- Born: Onaza Malik 1990 or 1991 (age 35–36)
- Other name: Onai Malik
- Occupations: Pornographic film actress; cosmetologist;
- Years active: 2015–2024

= Nadia Ali (actress) =

Pakistani-American pornographic film actress

Onai Malik (born Onaza Malik in ), known professionally as Nadia Ali, is a former pornographic film actress who worked in the adult film industry from 2015 to 2016.

==Early life==
Nadia Ali was raised in New Jersey. She was born as Onaza Malik but now uses the name Onai Malik. Malik speaks Hindi, Urdu and Pahadi. She was raised as a Muslim, but Ali was not religious herself. In a 2016 interview with Refinery29, Malik stated that she still identified as a practicing Muslim, adding that she had struggled with the apparent contradictions between her work and religion.

==Career==
===Pornographic career===
In 2013, 21-year-old Malik was working as an eyebrow threader in San Francisco when a friend recommended that she accompany her as a stripper; she made $500 that night and worked as a dancer and escort in 2014.

She was encouraged to wear a hijab in pornography due to sexual taboo and to increase her opportunities. One of her films, titled Women of the Middle East, involves a domestic violence scene followed by a sex scene, when the man becomes aroused. Its advertising blurb reads: "They may look suppressed, but given an opportunity to express themselves freely, their wild, untamable natural sexuality is released." She blames culture, rather than religion, for patriarchy in Pakistan and has said she wanted to make solo and lesbian scenes to "show the world that Middle Eastern girls of Pakistani descent really do get horny." She has said that she has been "banned" from Pakistan for performing in pornography in a hijab, and also has received online death threats for performing.

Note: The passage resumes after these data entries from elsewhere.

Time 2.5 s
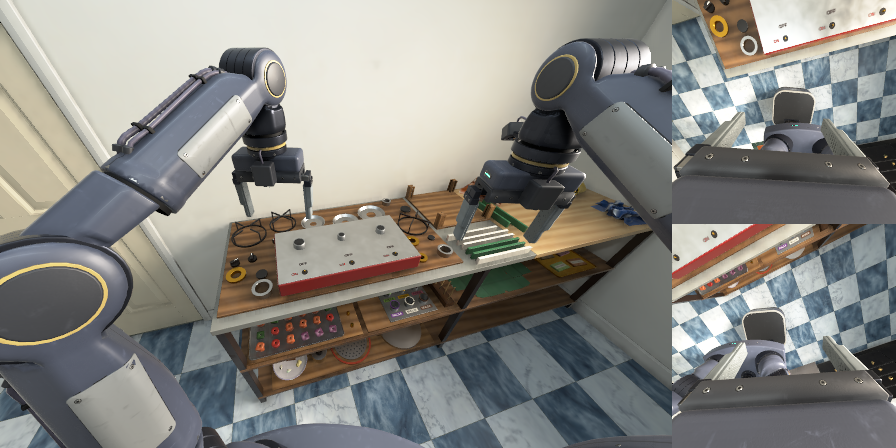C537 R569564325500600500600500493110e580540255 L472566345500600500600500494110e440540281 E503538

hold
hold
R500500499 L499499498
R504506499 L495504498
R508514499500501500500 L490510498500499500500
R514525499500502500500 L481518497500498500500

In 2016, she left the pornographic industry after making twenty scenes, when her mother discovered she was doing porn and became depressed. She also stated that she found the idea of her 21st film, of a man resembling Donald Trump having sex with a Muslim woman, to be degrading. Her bookings to perform in Florida after the 2016 Pulse Orlando shooting were canceled for fear of backlash.

===Other ventures===

In 2018, she opened a beauty bar, Onai Here 2 Slay, in Los Angeles.